The play began, and to me it was a peep into fairy land. I had never seen a play before, but, of course, I had read about plays and great actors and actresses, and this one —As You Like It– took my breath away. I could scarcely restrain my rapture as the different scenes flitted before my eyes, and as the characters – all real to me – fitted their respective parts. But in the midst of my delight Lady Helen bent towards me and said:

"Don't the footlights dazzle your eyes a little, child? Would you not prefer to take this chair and let your father come to the front of the box?"

Now, my eyes were quite strong, and the footlights did not dazzle them in the very least, but I slipped back into the other seat, and, after that, if the truth must be known, I only got little glimpses of the play from time to time.

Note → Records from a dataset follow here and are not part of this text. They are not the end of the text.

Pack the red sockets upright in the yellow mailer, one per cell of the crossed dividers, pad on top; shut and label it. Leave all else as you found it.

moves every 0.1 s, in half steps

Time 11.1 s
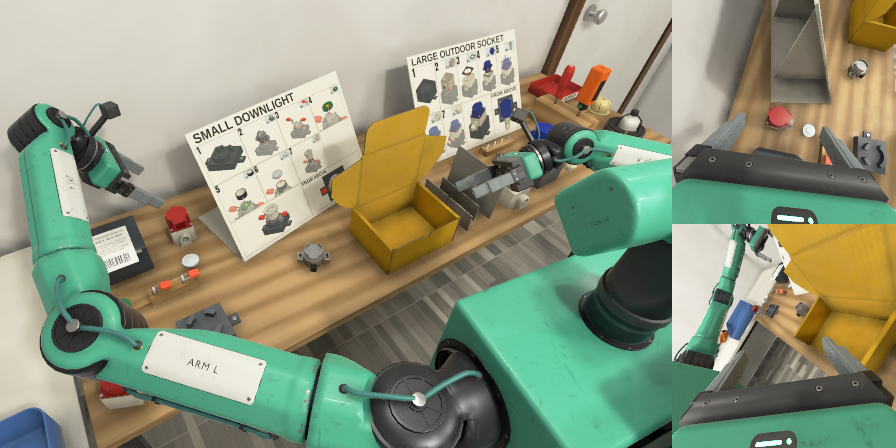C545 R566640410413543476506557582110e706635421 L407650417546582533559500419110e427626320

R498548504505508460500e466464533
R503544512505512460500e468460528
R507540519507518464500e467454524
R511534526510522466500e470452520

Lady Helen and father, instead of being in raptures over the performance, kept up a running fire of whispered talk together, not one word of which could I catch, nor, indeed, did I want to – so absorbingly anxious was I to follow the story of Rosalind in the Forest of Arden.

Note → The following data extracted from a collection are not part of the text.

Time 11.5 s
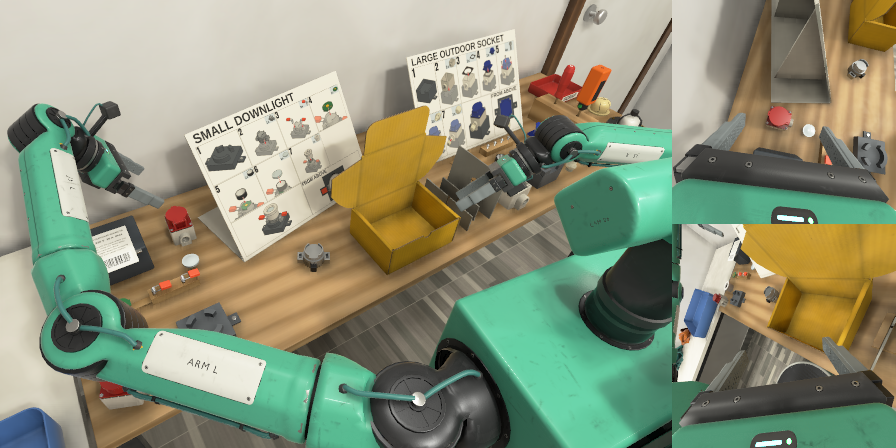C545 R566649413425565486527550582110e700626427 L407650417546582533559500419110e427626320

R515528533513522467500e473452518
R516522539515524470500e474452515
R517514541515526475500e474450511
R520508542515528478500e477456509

When at last the performance was over, father suggested that we should all go to the Savoy Hotel for supper, where, accordingly, we went. But once again, although there was a very nice table reserved for us, father and Lady Helen did all the talking, and I was left in the cold. I looked around me, and for the first time had a distinct sense of home-sickness for the very quiet little house I had left. By this time Aunt Penelope would be sound asleep in bed, and Buttons would have gone to his rest in the attic, and the parrot would have ceased to say "Stop knocking at the door!" I was not accustomed to be up so late, and I suddenly found myself yawning.

Lady Helen fixed her bright eyes on my face.

"Tired, Heather?" she asked.

I had an instinctive sort of feeling that she ought not to call me Heather, and started back a little when she spoke.

"Oh, you need not be shocked, Heather," said my father. "Lady Helen is such a very great friend of mine that you ought to be only too proud when she addresses you by your Christian name."